Następnie umyj wybarwione komórki wodą z kranu przed obrazowaniem pod mikroskopem świetlnym. Aby przeprowadzić analizę progową, otwórz obrazy na obrazie J i wybierz obraz, regulację i Próg koloru. Aby zmierzyć obszar zabarwiony farbą Fontana Masson, ustaw pasek parametrów jasności na zero i dostosuj jasność do punktu, w którym uwzględnione są wszystkie czarne lub brązowe zabarwione komórki.

Wybierz opcję Analizuj i analizuj cząstki i zaznacz pole podsumowania w oknie Analizuj cząstki, a następnie kliknij przycisk OK, aby uzyskać podsumowanie wyników oraz skopiować i wkleić dane do arkusza kalkulacyjnego. Leczenie arbutyną znacząco hamuje komórkową aktywność tyrozynazy w porównaniu z komórkami kontrolnymi leczonymi nośnikiem. Podobnie zawartość melaniny w komórkach stymulowanych arbutyną jest znacznie zmniejszona w porównaniu z kontrolą.

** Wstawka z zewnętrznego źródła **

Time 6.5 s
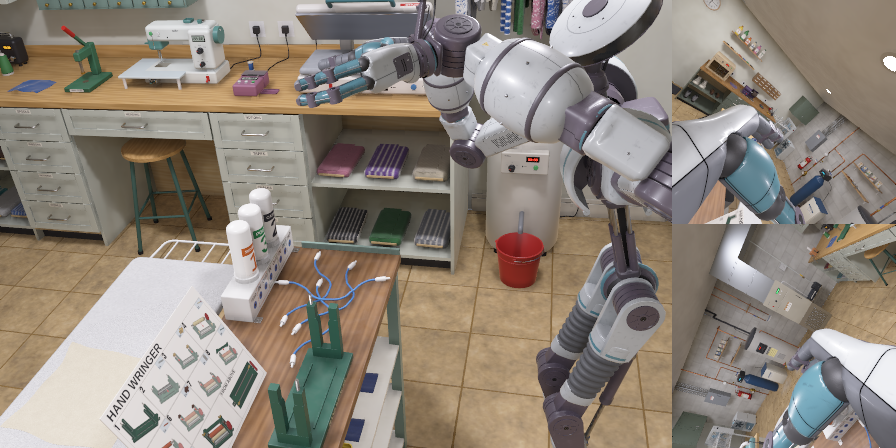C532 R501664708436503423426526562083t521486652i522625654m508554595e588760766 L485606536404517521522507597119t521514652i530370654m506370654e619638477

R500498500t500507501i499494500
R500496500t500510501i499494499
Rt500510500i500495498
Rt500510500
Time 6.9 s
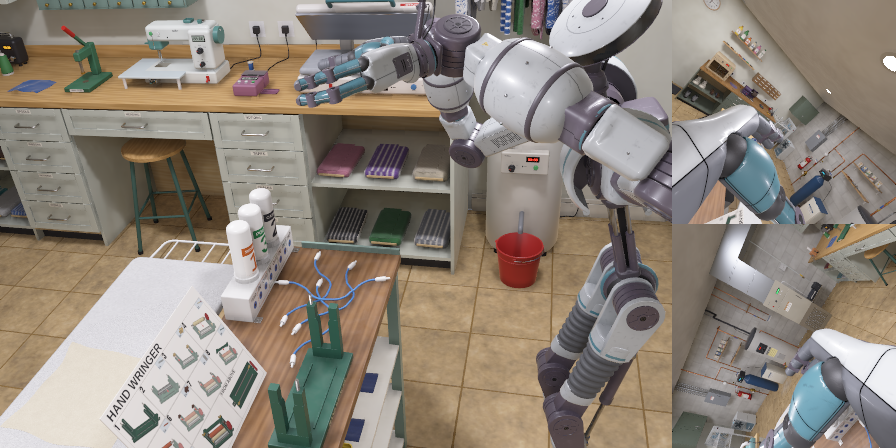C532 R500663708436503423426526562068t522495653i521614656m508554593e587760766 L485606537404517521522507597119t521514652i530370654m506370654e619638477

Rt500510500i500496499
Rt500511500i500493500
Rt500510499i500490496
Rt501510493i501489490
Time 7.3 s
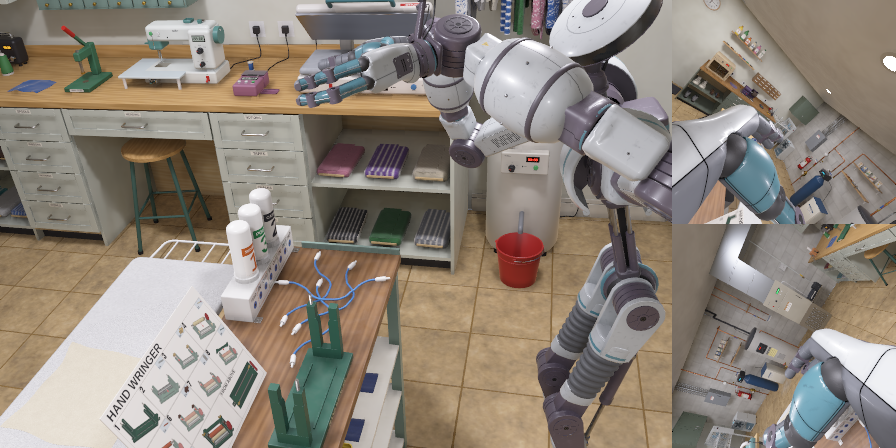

Chociaż komórki są morfologicznie podobne między grupami leczonymi, arbutyna zmniejsza obszar czarnego pigmentu w porównaniu z komórkami kontrolnymi traktowanymi. Ta metoda jest przydatna do badań przesiewowych działań przy użyciu naszej biblioteki złożonej. Istnieje ponad setki próbek do szybkiego przetestowania.

Co więcej, metoda ta może być również wykorzystana do zbadania mechanizmu zachodzącego w melanogenezie. Po zidentyfikowaniu bioaktywnych kandydatów na związki, w celu ich świadectwa do badania mechanizmów biologicznych lub zastosowań komercyjnych.